Edge computing isn’t a new trend on the hype cycle, however, with AWS’s recent announcements at re:Invent and a surge in enterprise demand for edge, it looks like 2020 will be the year things get real.
Edge computing is primarily about moving processing from the cloud, closer to the end-device or end-user. The key drivers for this are:
- Latency for time-sensitive applications, such as those within IoT which need real-time responses.
- Network and bandwidth. Edge computing can minimize the cost of moving large amounts of data, plus reducing reliance on the network
- Data privacy and security. Edge computing approaches can help organizations comply with data sovereignty laws and make sure intellectual property remains on-premises.
Adoption of edge computing is also being driven by a desire to make local computing — on devices or on premises — more cloud-like. Many applications are already being processed close to the end-user, but they run on traditional appliances that are not cloud-native. This fact makes it difficult to change applications, whether it be software upgrades or adding and testing new workloads.
The cloud is built to be resilient and highly available. Software does not run on a single server, therefore it is without a single point of failure. Similarly, an edge cloud would be designed to manage and orchestrate workloads across scalable physical infrastructure to ensure business continuity.

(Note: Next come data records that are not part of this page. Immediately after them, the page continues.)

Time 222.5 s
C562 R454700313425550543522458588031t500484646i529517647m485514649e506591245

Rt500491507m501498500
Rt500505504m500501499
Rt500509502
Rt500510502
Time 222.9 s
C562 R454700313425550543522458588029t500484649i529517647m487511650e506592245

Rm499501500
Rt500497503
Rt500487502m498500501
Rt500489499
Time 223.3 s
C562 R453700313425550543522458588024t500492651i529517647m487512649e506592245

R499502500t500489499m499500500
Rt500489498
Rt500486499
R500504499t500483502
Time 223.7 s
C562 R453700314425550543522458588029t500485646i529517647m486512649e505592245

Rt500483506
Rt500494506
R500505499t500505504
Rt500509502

While edge computing will be employed across multiple industries, below, we have highlighted three industries that are already adopting edge computing.
Digitalization in the manufacturing sector has been underpinned by the Fourth Industrial Revolution, characterized by the increased use of automation, software and data analytics. IT and OT convergence is a crucial part of this — moving operational technology (OT) to information technology (IT) systems and infrastructure and making use of networking. Edge computing facilitates platforms for these converged systems, enabling manufacturers to move away from closed, proprietary systems.
By doing so, manufacturers will be able to take advantage of industrial IoT and adopt applications that can change production processes based on the current environment and react to any issues that may arise. The promise of predictive maintenance will be realized, as manufacturers will more easily be able to collect huge amounts of data from their machines, extract meaningful insights and integrate these automatically into workflows, for instance, to schedule a maintenance visit.
Combing edge computing with 5G or Wi-Fi 6 will open up new possibilities to enable smart factories. Connected robots and vehicles within the production facility can be operated remotely or run in an automated way to increase productivity significantly.
The healthcare industry has been relatively slow in adopting cloud. On the one hand, hospital CIOs want to innovate and upgrade IT infrastructure to reap the benefits of the cloud. On the other hand, there is enormous pressure to ensure patient data is kept secure. In the U.S., this is exemplified by the standards set by The Health Insurance Portability and Accountability Act (HIPAA). Healthcare providers still deem the (public) cloud to be a risky option for storing and managing sensitive patient data.
Edge computing can provide a halfway house: keep data safe and secure on-site but incorporate the technology and commercial models associated with the cloud. The use cases that this enables stem from the ability to make better use of data and, therefore, make better decisions to improve patient health. DeepMind’s Streams is an example of an application that could make use of edge computing; it uses patient information to detect acute kidney injury, a condition that affects one in six in-patients in the United Kingdom.
The use cases for edge computing in the construction industry center around managing projects, ensuring worker safety and increasing productivity. For example, machinery in hazardous environments could be operated remotely by using low-latency edge computing to avoid endangering a construction worker. Another use case for health and safety is being able to monitor the environment and pollution to create real-time alerts if they breach a safety threshold.
In the future, drones can be used to monitor the progress of a construction site to mitigate risks and ensure the project stays on track and within budget. Both navigation of the drone and real-time analysis of data collected by the drone cannot tolerate delay in data transmission and processing, therefore, edge computing is critical. Plus, transporting the high-definition imagery data to a remote cloud would be too costly to even consider.
Overall, many use cases will use edge and there is no one size-fits-all approach. Each industry has a unique perspective on why it would adopt edge computing and which characteristic of edge it benefits from most.
Dalia Adib is the Practice Lead for edge computing at STL Partners, a boutique research and consulting firm that advises telcos and technology-focused organizations. As a Principal Consultant, Dalia has led numerous projects in edge computing, primarily working with businesses to refine their commercial strategies and go-to-market for edge computing. Prior to joining STL Partners, she worked at a London-based start-up. She has a Bachelor of Science in Government and Economics from the London School of Economics.